The modern notions of agile programming, extreme programming and the general modus operandi of the open source movement are in my view partly recapitulations of things real software engineers knew 20 years earlier (e.g. test driven design: we were doing it in 1988, based on IEEE specifications and fully version controlled code), and partly real innovation in the sense of being able to organise armies of people who have never met to create large frameworks quickly. I suspect that the coding efficiency by these methods is not that high (i.e. low work / output ratio), but the quality and reliability of things like Apache and Linux cannot be argued with. On the other hand, the use of a language like Java in routine software development felt like a backward step when it came out 15 years ago, and it feels even worse today, compared with what is available (in my own company, developers continually trip up over the appalling implementation of generic types, the poor type system and lack of proper contracts). Offerings like Heroku show that today’s developers don’t need great languages to think (very) big.

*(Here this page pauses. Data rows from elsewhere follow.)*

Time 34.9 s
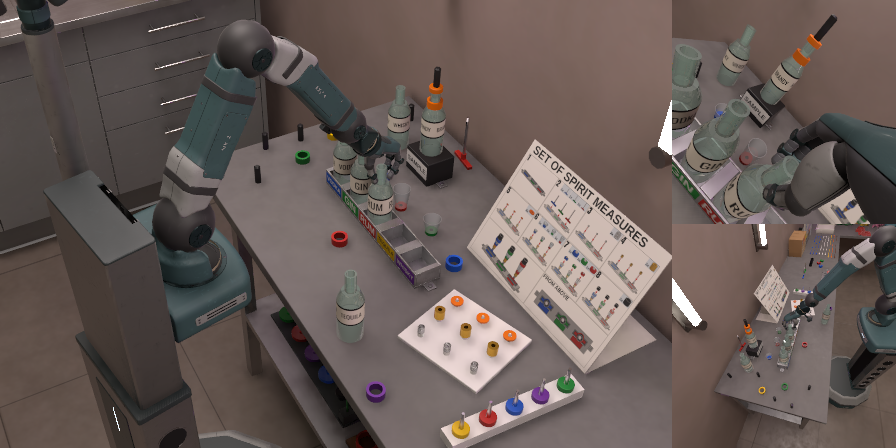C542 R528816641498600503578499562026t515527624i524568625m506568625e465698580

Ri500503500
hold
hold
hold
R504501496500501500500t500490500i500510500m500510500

My main observation is that a majority of developers still don’t want to do much ‘design’ because that involves thinking, may even involve mathematics, and worse, being away from the computer! This is not specific to people working in computing – it is a universal failing – many engineers would get away with such laziness if they could, but they can’t, for a simple reason: the delivered system will be made of poured concrete and steel, it will cost millions, and getting it wrong will kill the company. Saving software engineering in my view cannot be done by trying endlessly to convince developers about the ‘right way to do things’ and how it will save time in the long run. That has failed for the last 40 years – the only ones who really do it properly are those for whom failure has similar consequences as in civil or mechanical engineering (i.e. producers of real-time software that controls trains, power stations etc). The only answer is to start making software vendors legally liable for their products (and their failures) in the same way as companies who produce cars and mobile phones are: we need warranties on software.
Proceedings of the symposium are published by Springer, edited by Sebastian Nanz (ETH) who also very ably organised the conference.